Chicago logged a record 762 murders in 2016, most of them by hand guns.
Vancouver, while much smaller than the Windy City, saw hundreds of deaths from fentanyl overdose including six in one day, nine in one weekend.
Last month the B.C. coroner’s office issued an urgent warning after at least 11 people in the province died on one day, six in Vancouver’s Downtown Eastside.
Fentanyl, often mixed by traffickers with heroin or cocaine, is up to 100 times more toxic than morphine. B.C. victims include addicts with jobs, families and children as well as those in Vancouver’s infamous “shooting gallery.”
Province wide, B.C. logged 555 overdose deaths in the first three quarters of 2016, 374 of them fentanyl overdoses.
5 comments:
Fentanyl is a great way to get rid of some bums. Anybody think this is deliberate? How about China getting even for the Opium Wars? Regardless, one wonders why the pushers would want to kill off their customers.
A lot of those bums seem to be productively employed, home owning, family types with kids. I find the "good riddance" take a little beneath you, Toby.
It seems just about any drug these days, including weed, is turning up laced with fentanyl and a lot of the overdoses are people who take the stuff unwittingly.
The great question is why are those distributing and selling these products doing it? What can they possibly get out of it? Do they want their customer base to die off?
I don't have a clue.
Sorry for my sarcasm, Mound. Your final questions are what I was getting at.
From my professional experience:
It is very difficult to dilute powder mixtures, especially when required dilution is high, e.g. 10,000 times. Also the the folks who prepare the final mix are not aware of a initial purity of the starting material.(i.e. IF and by how much the pure substance was cut)

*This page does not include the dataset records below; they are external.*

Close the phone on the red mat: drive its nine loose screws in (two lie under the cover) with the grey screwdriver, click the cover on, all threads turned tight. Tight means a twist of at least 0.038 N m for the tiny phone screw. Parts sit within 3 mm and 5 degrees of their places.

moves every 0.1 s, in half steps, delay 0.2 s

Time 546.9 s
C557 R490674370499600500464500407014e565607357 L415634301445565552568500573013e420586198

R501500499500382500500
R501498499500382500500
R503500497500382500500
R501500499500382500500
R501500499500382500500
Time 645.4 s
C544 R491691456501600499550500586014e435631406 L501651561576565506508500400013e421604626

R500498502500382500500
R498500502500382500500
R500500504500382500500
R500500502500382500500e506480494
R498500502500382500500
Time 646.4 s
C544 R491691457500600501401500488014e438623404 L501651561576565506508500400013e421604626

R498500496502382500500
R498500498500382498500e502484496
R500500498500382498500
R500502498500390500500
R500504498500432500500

Making hard drugs legal would open another Pandora box. There is no easy solution to the issue of street drugs. This is human condition, this is life.
A..non
A..non, I am sure that you are right as far as you take it but the Fentanyl problem in Vancouver is like a war zone. For what it's worth, I believe the problem is beyond accidental; it's deliberate. Someone thinks the mayhem is acceptable, may even be encouraging it. I don't know why; all I can do is conjecture. Vancouver gangs have been at each other for several years. Are they now trying to kill each others' customers?